Without deep reform France will be unable to boost growth and fund its social security safety net, President Nicolas Sarkozy said today when he unveiled measures to trim French bureaucracy.
Mr Sarkozy told senior ministers and officials the almost 100 measures would cut the number of civil servants but those who remained would have better pay, conditions and career prospects. France spends €1,000 billion a year on its public administration, Mr Sarkozy said.
That would fall to €850 billion if France spent the same share of national wealth on running itself as Germany, its main trading partner.
"Without a reduction in the weight of our public spending, we won't be able to find the point of growth that we are missing," Mr Sarkozy said. "We won't be able to maintain our social solidarity system ... we won't be able to finance investments in the future."
France needs decent growth if it is to fulfil pledges to the European Union to balance its budget and reduce its debt. During this year's election campaign, Mr Sarkozy said his reforms aimed to boost France's long-term growth average by around one percentage point.
Mr Sarkozy repeated his plan to replace only one retiring civil servant in two. "I want to tell civil servants they can have confidence in the reform of the state. They will be the big winners of this reform. There will be fewer of them, better paid, their working conditions improved and career prospects richer," he said.

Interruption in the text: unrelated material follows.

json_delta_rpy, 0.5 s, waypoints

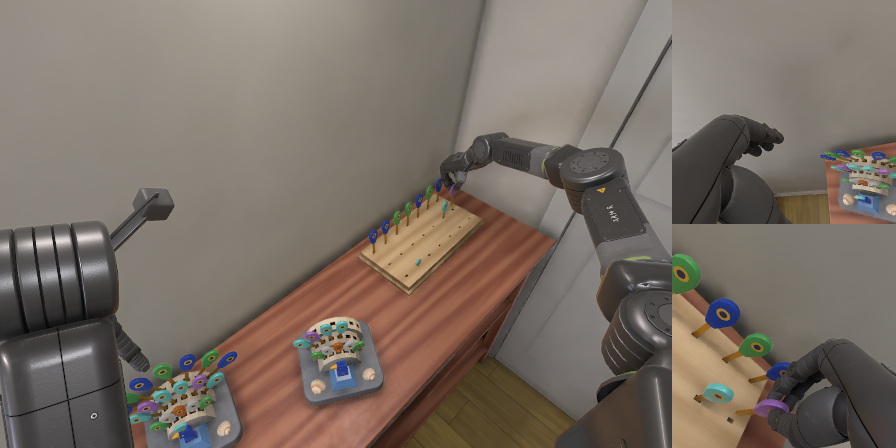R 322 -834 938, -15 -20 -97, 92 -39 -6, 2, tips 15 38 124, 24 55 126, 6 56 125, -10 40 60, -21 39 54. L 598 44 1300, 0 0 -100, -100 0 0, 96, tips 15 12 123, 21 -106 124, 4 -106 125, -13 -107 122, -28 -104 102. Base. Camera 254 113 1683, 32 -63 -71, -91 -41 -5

One proposal is to streamline the issuing of identity cards, passports and drivers' licences by making the documents available at local town halls rather than government offices.
On taking office in May Mr Sarkozy said he would merge the tax levying and collection services, and unemployment benefit and employment exchanges to boost efficiency and savings. This week the Defence Ministry said it planned to house all military commands in a single new site in southwestern Paris and sell off their prime real estate in the centre of the capital.